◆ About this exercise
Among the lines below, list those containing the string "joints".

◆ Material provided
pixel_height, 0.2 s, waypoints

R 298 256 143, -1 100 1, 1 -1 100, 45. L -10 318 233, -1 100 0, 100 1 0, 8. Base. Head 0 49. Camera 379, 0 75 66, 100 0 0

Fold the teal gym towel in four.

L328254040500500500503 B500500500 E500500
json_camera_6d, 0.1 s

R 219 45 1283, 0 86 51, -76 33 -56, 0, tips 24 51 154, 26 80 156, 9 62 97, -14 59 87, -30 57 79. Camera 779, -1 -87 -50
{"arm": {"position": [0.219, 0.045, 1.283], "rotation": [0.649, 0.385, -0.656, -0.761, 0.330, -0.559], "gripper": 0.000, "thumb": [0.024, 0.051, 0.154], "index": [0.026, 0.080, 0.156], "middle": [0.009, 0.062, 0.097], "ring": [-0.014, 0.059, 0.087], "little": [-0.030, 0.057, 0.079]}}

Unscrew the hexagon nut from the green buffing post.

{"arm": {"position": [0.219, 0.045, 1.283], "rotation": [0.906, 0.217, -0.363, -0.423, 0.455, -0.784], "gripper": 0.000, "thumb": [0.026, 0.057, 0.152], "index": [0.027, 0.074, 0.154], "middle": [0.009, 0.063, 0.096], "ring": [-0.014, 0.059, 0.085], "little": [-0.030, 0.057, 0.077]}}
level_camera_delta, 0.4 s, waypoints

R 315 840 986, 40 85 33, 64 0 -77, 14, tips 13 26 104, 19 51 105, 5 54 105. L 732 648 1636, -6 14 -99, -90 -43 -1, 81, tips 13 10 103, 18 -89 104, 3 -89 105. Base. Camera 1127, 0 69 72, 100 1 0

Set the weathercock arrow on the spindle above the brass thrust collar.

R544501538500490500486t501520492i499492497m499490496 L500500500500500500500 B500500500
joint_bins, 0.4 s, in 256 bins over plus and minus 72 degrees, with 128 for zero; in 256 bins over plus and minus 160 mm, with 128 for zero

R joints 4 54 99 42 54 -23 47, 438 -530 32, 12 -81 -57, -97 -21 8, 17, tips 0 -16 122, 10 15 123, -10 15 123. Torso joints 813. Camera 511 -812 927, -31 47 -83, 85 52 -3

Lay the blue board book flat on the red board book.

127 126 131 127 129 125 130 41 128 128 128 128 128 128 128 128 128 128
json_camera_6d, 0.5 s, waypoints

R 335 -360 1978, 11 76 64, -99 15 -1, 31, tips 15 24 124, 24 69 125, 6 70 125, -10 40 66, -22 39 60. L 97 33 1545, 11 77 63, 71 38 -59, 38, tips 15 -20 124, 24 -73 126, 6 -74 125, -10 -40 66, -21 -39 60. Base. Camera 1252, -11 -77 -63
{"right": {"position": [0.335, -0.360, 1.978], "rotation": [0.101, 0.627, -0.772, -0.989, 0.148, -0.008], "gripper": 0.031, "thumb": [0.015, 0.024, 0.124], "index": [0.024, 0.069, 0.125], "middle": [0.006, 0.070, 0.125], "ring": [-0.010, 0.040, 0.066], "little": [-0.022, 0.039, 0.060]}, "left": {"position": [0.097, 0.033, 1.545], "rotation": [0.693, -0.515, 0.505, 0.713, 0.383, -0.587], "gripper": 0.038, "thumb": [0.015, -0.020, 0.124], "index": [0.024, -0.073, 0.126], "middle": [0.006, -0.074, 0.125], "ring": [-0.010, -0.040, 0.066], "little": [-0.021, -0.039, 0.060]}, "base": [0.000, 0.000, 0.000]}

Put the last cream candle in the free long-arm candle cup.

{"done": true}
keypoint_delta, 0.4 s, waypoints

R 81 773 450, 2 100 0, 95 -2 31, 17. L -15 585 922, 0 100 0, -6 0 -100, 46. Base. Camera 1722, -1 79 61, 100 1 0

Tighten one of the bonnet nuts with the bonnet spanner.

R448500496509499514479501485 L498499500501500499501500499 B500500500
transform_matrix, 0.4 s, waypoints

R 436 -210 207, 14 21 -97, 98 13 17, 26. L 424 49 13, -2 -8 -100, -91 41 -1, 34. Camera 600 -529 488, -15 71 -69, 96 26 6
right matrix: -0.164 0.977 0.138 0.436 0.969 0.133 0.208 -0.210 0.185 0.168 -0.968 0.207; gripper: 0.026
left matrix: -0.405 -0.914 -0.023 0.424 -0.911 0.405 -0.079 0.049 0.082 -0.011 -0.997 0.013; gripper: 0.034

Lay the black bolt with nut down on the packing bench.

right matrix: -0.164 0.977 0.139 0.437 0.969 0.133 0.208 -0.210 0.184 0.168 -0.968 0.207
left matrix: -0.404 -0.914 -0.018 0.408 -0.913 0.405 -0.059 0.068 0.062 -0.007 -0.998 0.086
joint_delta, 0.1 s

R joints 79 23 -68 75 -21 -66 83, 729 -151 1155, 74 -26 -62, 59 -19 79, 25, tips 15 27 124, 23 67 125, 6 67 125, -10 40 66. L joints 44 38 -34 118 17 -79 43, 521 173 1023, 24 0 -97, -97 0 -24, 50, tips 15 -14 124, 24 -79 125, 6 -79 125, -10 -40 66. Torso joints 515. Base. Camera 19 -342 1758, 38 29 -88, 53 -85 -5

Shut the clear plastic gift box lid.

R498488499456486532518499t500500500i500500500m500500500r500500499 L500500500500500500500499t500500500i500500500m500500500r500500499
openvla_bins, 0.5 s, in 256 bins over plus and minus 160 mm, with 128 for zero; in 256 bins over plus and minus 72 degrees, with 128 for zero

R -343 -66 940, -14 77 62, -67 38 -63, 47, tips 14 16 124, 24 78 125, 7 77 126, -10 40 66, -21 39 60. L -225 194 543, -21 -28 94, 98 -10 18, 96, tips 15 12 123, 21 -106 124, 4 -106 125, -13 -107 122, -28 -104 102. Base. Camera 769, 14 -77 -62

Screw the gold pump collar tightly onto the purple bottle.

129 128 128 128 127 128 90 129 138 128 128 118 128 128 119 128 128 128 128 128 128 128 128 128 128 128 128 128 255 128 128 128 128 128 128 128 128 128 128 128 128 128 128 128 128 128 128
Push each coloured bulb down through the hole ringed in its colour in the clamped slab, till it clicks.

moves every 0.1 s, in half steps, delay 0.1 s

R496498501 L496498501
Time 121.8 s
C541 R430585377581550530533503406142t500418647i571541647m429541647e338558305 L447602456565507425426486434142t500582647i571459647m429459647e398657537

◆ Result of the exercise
R joints 4 54 99 42 54 -23 47, 438 -530 32, 12 -81 -57, -97 -21 8, 17, tips 0 -16 122, 10 15 123, -10 15 123. Torso joints 813. Camera 511 -812 927, -31 47 -83, 85 52 -3
R joints 79 23 -68 75 -21 -66 83, 729 -151 1155, 74 -26 -62, 59 -19 79, 25, tips 15 27 124, 23 67 125, 6 67 125, -10 40 66. L joints 44 38 -34 118 17 -79 43, 521 173 1023, 24 0 -97, -97 0 -24, 50, tips 15 -14 124, 24 -79 125, 6 -79 125, -10 -40 66. Torso joints 515. Base. Camera 19 -342 1758, 38 29 -88, 53 -85 -5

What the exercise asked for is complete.